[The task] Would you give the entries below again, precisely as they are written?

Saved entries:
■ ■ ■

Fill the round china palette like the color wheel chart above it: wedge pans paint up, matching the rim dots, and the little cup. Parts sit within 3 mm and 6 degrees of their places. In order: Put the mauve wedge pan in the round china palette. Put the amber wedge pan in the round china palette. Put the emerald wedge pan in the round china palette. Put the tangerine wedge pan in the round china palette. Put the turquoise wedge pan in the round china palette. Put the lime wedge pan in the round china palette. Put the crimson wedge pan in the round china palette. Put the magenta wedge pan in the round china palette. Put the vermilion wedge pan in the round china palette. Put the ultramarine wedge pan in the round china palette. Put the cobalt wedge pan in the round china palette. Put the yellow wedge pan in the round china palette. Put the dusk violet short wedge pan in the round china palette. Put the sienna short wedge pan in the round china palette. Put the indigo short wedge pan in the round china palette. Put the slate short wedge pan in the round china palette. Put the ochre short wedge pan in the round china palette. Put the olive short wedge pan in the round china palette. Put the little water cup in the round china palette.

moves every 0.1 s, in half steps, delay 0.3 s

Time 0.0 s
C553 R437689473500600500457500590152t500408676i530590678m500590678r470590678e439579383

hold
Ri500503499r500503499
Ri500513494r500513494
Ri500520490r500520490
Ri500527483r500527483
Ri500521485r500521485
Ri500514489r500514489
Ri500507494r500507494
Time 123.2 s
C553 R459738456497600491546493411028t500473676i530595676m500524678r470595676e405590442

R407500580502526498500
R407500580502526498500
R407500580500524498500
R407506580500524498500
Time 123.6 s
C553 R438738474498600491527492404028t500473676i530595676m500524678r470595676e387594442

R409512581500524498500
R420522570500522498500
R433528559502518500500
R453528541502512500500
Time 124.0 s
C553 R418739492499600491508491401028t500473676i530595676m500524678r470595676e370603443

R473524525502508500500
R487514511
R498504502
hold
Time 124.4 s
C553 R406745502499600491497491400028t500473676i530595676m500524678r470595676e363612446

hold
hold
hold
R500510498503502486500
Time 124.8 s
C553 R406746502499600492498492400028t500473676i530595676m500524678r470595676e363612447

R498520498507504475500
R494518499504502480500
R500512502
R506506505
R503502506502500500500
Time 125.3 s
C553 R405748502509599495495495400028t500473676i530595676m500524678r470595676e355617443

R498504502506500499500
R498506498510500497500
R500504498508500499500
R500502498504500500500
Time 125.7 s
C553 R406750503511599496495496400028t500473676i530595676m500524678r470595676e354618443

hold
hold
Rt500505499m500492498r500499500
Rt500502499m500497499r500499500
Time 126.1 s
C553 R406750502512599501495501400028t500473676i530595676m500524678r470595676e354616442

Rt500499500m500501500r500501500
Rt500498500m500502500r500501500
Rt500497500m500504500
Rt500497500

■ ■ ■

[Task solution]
Fill the round china palette like the color wheel chart above it: wedge pans paint up, matching the rim dots, and the little cup. Parts sit within 3 mm and 6 degrees of their places. In order: Put the mauve wedge pan in the round china palette. Put the amber wedge pan in the round china palette. Put the emerald wedge pan in the round china palette. Put the tangerine wedge pan in the round china palette. Put the turquoise wedge pan in the round china palette. Put the lime wedge pan in the round china palette. Put the crimson wedge pan in the round china palette. Put the magenta wedge pan in the round china palette. Put the vermilion wedge pan in the round china palette. Put the ultramarine wedge pan in the round china palette. Put the cobalt wedge pan in the round china palette. Put the yellow wedge pan in the round china palette. Put the dusk violet short wedge pan in the round china palette. Put the sienna short wedge pan in the round china palette. Put the indigo short wedge pan in the round china palette. Put the slate short wedge pan in the round china palette. Put the ochre short wedge pan in the round china palette. Put the olive short wedge pan in the round china palette. Put the little water cup in the round china palette.

moves every 0.1 s, in half steps, delay 0.3 s

Time 0.0 s
C553 R437689473500600500457500590152t500408676i530590678m500590678r470590678e439579383

hold
Ri500503499r500503499
Ri500513494r500513494
Ri500520490r500520490
Ri500527483r500527483
Ri500521485r500521485
Ri500514489r500514489
Ri500507494r500507494
Time 123.2 s
C553 R459738456497600491546493411028t500473676i530595676m500524678r470595676e405590442

R407500580502526498500
R407500580502526498500
R407500580500524498500
R407506580500524498500
Time 123.6 s
C553 R438738474498600491527492404028t500473676i530595676m500524678r470595676e387594442

R409512581500524498500
R420522570500522498500
R433528559502518500500
R453528541502512500500
Time 124.0 s
C553 R418739492499600491508491401028t500473676i530595676m500524678r470595676e370603443

R473524525502508500500
R487514511
R498504502
hold
Time 124.4 s
C553 R406745502499600491497491400028t500473676i530595676m500524678r470595676e363612446

hold
hold
hold
R500510498503502486500
Time 124.8 s
C553 R406746502499600492498492400028t500473676i530595676m500524678r470595676e363612447

R498520498507504475500
R494518499504502480500
R500512502
R506506505
R503502506502500500500
Time 125.3 s
C553 R405748502509599495495495400028t500473676i530595676m500524678r470595676e355617443

R498504502506500499500
R498506498510500497500
R500504498508500499500
R500502498504500500500
Time 125.7 s
C553 R406750503511599496495496400028t500473676i530595676m500524678r470595676e354618443

hold
hold
Rt500505499m500492498r500499500
Rt500502499m500497499r500499500
Time 126.1 s
C553 R406750502512599501495501400028t500473676i530595676m500524678r470595676e354616442

Rt500499500m500501500r500501500
Rt500498500m500502500r500501500
Rt500497500m500504500
Rt500497500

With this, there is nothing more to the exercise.